🔐 Securing SSH Access to Proxmox with a Dedicated Admin User - myomaniac/myomaniaclab GitHub Wiki

This guide explains how to securely create a non-root system user for SSH access to your Proxmox host, set up key-based login from a separate Linux client (like WSL), and lock down root and password access to prevent unauthorized logins.

🧠 What This Secures

  • Blocks root login over SSH
  • Prevents password-based login (key-only access)
  • Only your secure user can connect
  • Full sudo access without needing root account

✅ Step 1: Create a Dedicated User

On your Proxmox server:

adduser <your-admin-user>

Follow the prompts to create a new system account.
Set a strong password (even if not used later).

✅ Step 2: Install sudo and Grant Admin Rights

Still on Proxmox (as root):

nala install sudo -y
usermod -aG sudo <your-admin-user>

This allows the new user to run sudo commands.

✅ Step 3: Generate SSH Key on Your Client Machine

On your secure local machine (e.g., WSL/Linux/macOS):

ssh-keygen -t ed25519 -f ~/.ssh/<your-key-name> -C "<your-admin-user>@proxmox"

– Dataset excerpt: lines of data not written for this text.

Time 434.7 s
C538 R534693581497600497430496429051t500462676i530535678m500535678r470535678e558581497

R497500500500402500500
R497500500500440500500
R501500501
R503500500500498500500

This generates a key pair:

  • ~/.ssh/<your-key-name> (private)
  • ~/.ssh/<your-key-name>.pub (public)

✅ Step 4: Install Public Key on Proxmox

Run from the client:

ssh-copy-id -i ~/.ssh/<your-key-name>.pub <your-admin-user>@<your-proxmox-ip>

🧠 If that fails, manually:

  1. Copy the contents of ~/.ssh/<your-key-name>.pub
  2. On Proxmox:
mkdir -p /home/<your-admin-user>/.ssh
nano /home/<your-admin-user>/.ssh/authorized_keys

Paste the public key, then:

chmod 700 /home/<your-admin-user>/.ssh
chmod 600 /home/<your-admin-user>/.ssh/authorized_keys
chown -R <your-admin-user>:<your-admin-user> /home/<your-admin-user>/.ssh

✅ Step 5: Test SSH Access

From your client:

ssh -i ~/.ssh/<your-key-name> <your-admin-user>@<your-proxmox-ip>

You should log in without entering a password.

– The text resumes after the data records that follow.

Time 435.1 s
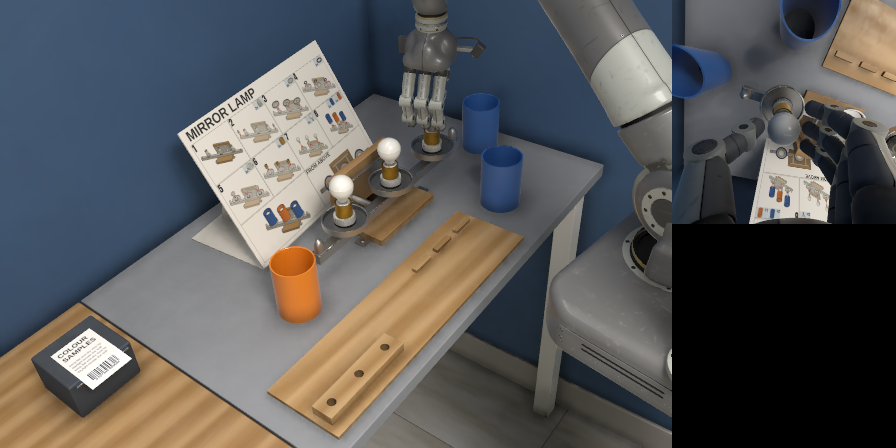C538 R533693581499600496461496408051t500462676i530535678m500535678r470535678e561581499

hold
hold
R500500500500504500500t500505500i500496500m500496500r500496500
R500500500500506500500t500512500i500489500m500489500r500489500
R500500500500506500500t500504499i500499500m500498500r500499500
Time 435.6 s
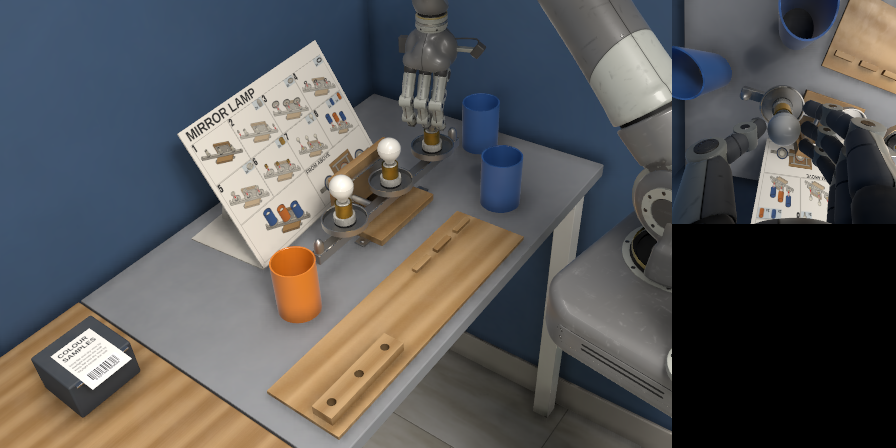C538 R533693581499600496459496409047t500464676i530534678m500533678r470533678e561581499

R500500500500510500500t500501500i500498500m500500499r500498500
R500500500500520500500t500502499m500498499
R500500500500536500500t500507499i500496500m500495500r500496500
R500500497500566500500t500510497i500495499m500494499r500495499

✅ Step 6: Harden SSH Configuration

On Proxmox, edit:

sudo nano /etc/ssh/sshd_config

Update/add:

PermitRootLogin no
PasswordAuthentication no
PermitEmptyPasswords no
AllowUsers <your-admin-user>

Save and restart SSH:

sudo systemctl restart ssh

✅ Step 7: Confirm Final Access

Try logging in again:

ssh -i ~/.ssh/<your-key-name> <your-admin-user>@<your-proxmox-ip>

Only that user and key should now work.
No one can log in as root or use a password.

🔒 Summary

You’ve now:

  • Replaced root SSH with a secure system user
  • Enforced SSH key-only access
  • Locked out password and brute-force attacks
  • Set up full sudo control from a safe account

✅ Next Step: Enable firewall, setup fail2ban, or document this in your security wiki.